According to records, answers and objections to her petition were filed by the executor, a grandson of the decedent, and two other grandchildren. Following a conference with the court, the parties attempted to reach a settlement, but were unsuccessful. Thereafter the matter was submitted to the court for a decision on the papers, including a reply and an additional affidavit in support of the petition.

According to a New York Probate Lawyer, the Petitioner raises several arguments in support of the relief requested. Primarily that she is in possession of a later will, in which she is named executor and a beneficiary. She states that she was neither cited nor waived citation in the proceeding which granted validation to the 1992 will, and that she intends to file objections to the validation based on the later will. She also alleges that the deceased, who died while an inpatient at a nursing home in New Jersey, was a resident of Manhattan, and not of Rockland County as alleged in the petition which resulted in the validation decree, and that, therefore, the proceeding should not have been brought in this court.

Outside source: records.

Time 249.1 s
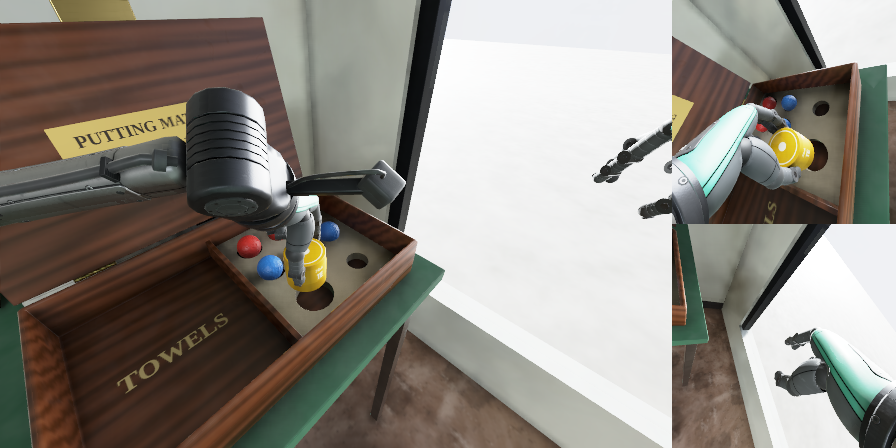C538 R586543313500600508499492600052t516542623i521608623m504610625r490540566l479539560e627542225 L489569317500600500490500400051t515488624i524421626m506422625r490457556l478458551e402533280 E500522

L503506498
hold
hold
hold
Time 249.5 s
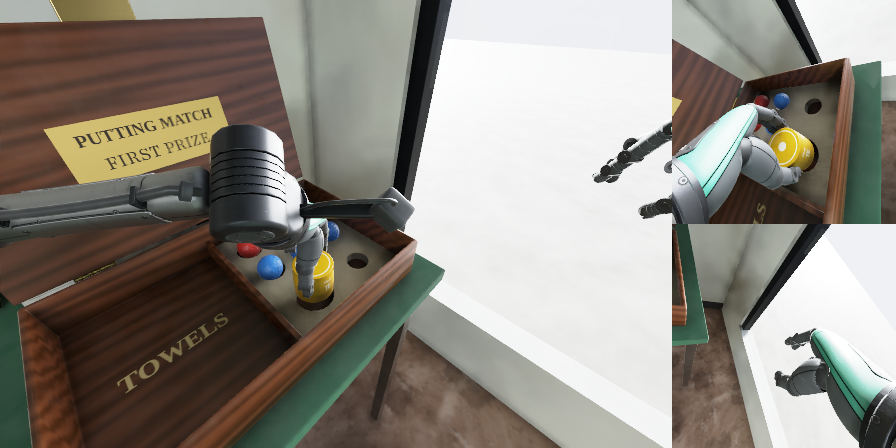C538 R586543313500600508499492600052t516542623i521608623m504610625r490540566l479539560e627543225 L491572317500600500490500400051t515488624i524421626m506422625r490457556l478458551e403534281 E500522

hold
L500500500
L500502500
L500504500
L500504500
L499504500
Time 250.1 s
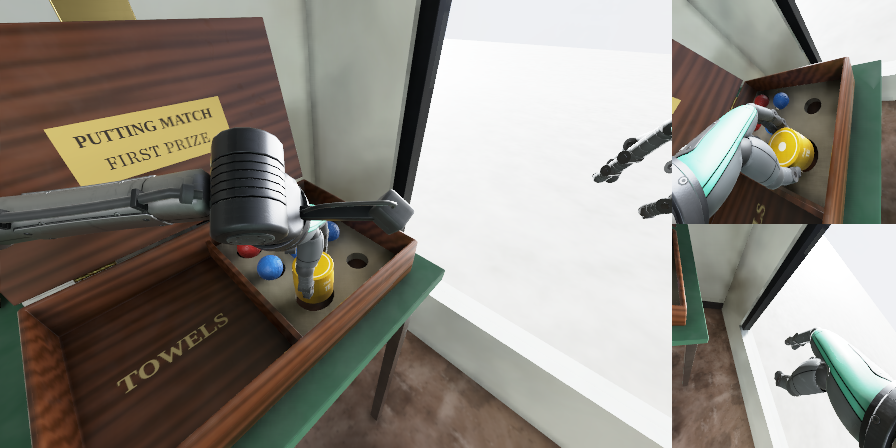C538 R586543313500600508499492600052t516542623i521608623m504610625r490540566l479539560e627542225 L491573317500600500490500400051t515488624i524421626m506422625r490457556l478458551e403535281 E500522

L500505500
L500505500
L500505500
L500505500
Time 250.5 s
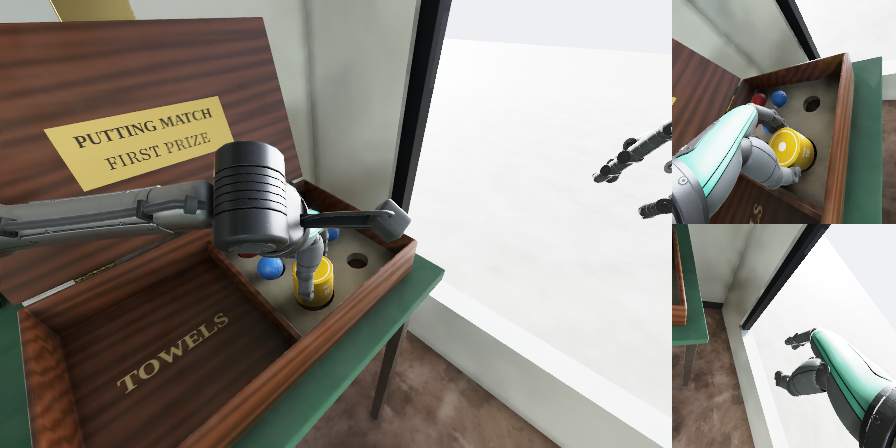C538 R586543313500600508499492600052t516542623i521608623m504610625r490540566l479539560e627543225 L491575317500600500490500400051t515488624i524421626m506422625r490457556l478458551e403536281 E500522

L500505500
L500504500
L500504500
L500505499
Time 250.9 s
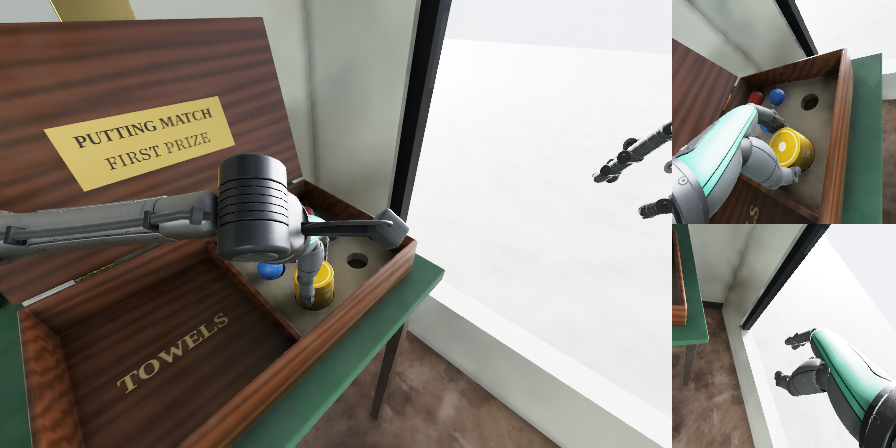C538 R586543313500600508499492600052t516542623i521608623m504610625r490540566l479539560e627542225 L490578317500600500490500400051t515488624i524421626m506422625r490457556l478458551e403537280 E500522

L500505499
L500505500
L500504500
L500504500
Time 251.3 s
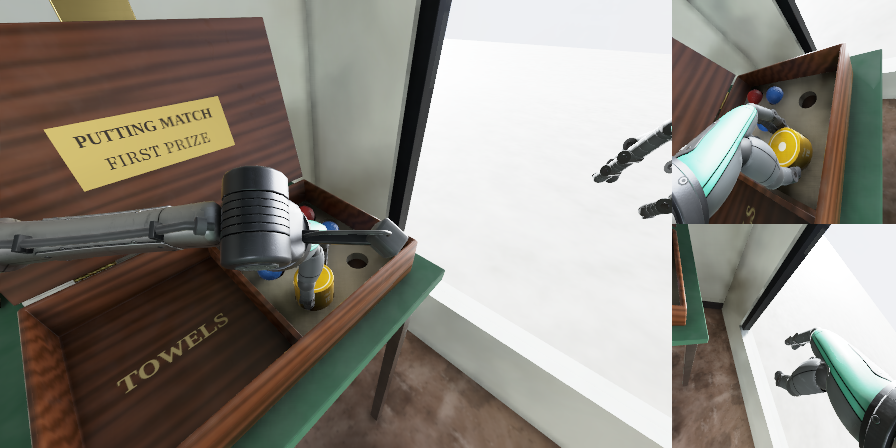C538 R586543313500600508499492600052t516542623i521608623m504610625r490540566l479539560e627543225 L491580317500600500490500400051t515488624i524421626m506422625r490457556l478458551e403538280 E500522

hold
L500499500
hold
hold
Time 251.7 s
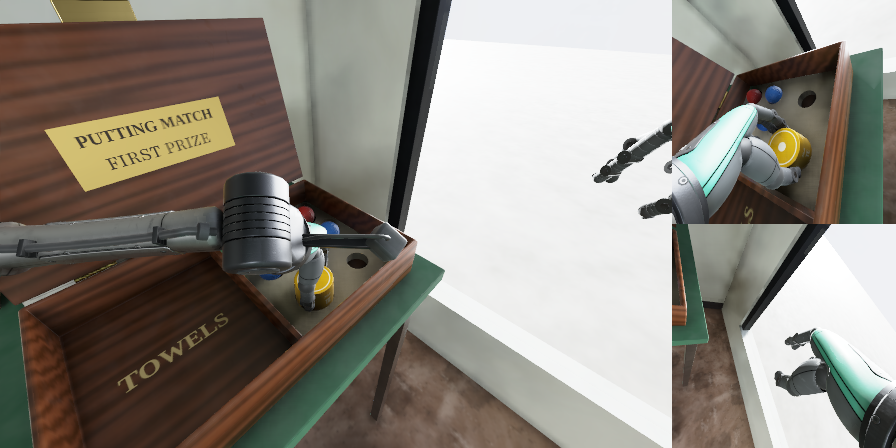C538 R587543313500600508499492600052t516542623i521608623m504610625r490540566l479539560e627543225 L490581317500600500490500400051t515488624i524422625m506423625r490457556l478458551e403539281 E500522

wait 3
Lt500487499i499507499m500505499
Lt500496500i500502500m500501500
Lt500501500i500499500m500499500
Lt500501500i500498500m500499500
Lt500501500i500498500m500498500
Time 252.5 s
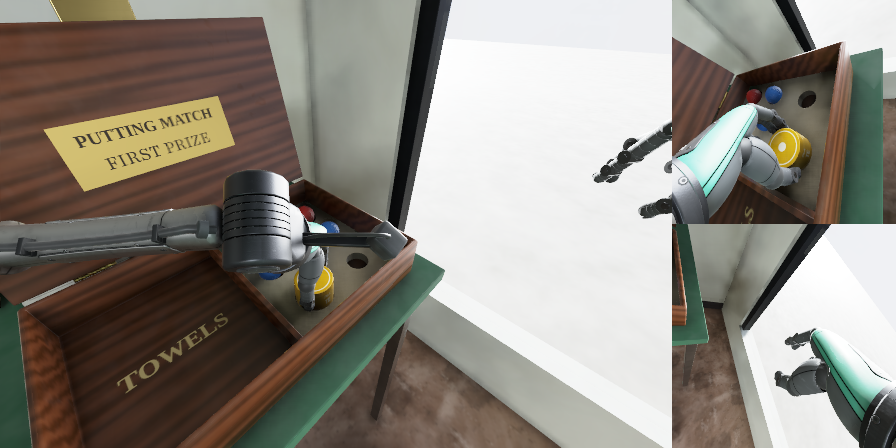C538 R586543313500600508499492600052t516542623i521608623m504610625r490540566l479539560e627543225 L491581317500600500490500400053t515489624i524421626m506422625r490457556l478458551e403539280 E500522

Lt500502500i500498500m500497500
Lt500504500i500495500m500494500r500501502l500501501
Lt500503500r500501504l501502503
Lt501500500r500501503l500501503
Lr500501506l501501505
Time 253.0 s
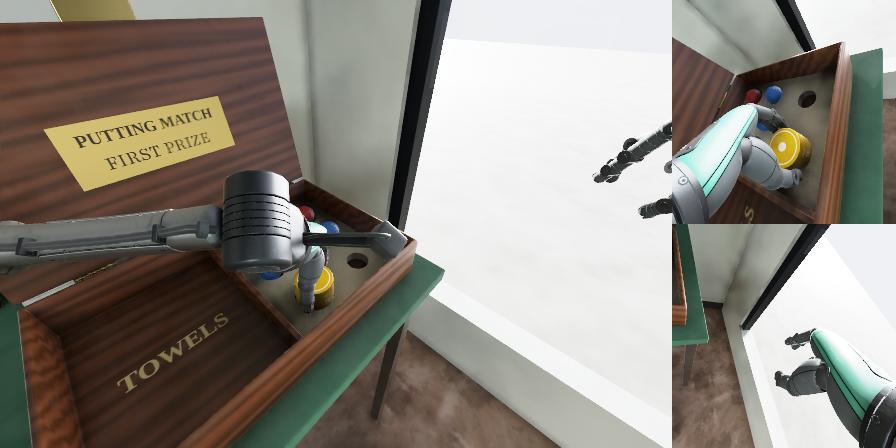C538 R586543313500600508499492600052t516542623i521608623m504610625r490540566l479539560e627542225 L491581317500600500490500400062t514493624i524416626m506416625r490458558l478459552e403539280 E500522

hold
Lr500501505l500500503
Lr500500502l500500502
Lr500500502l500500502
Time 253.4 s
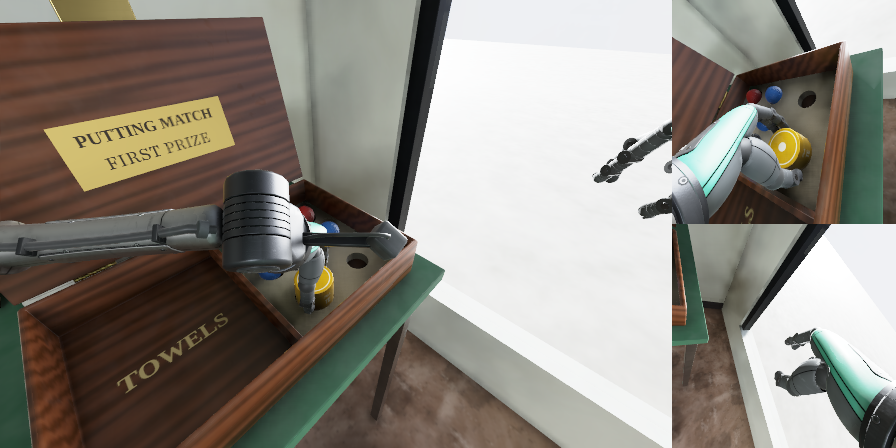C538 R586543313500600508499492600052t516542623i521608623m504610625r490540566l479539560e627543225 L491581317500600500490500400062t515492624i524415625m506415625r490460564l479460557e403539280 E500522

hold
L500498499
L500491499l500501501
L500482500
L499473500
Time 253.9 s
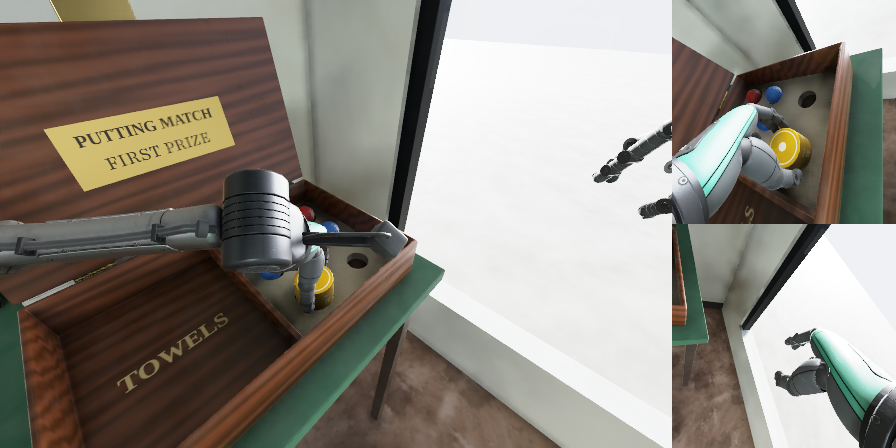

The Petitioner filed the purported will in this court and filed her petition to vacate validation. The respondents, by their answer and objections, allege that the petition should be denied because the petitioner is guilty of laches, based on her unexplained and unjustified delay in offering the purported later will for validation and in bringing the instant proceeding, which will result in substantial prejudice to them if she is successful. They further argue that petitioner is unable to demonstrate a likelihood of success on the merits, because the 2001 purported will is not likely to be admitted to validation. They maintain that the 2001 document is suspicious on its face, that the deceased lacked sufficient capacity to execute a will in 2001 and that the 2001 document was the product of undue influence.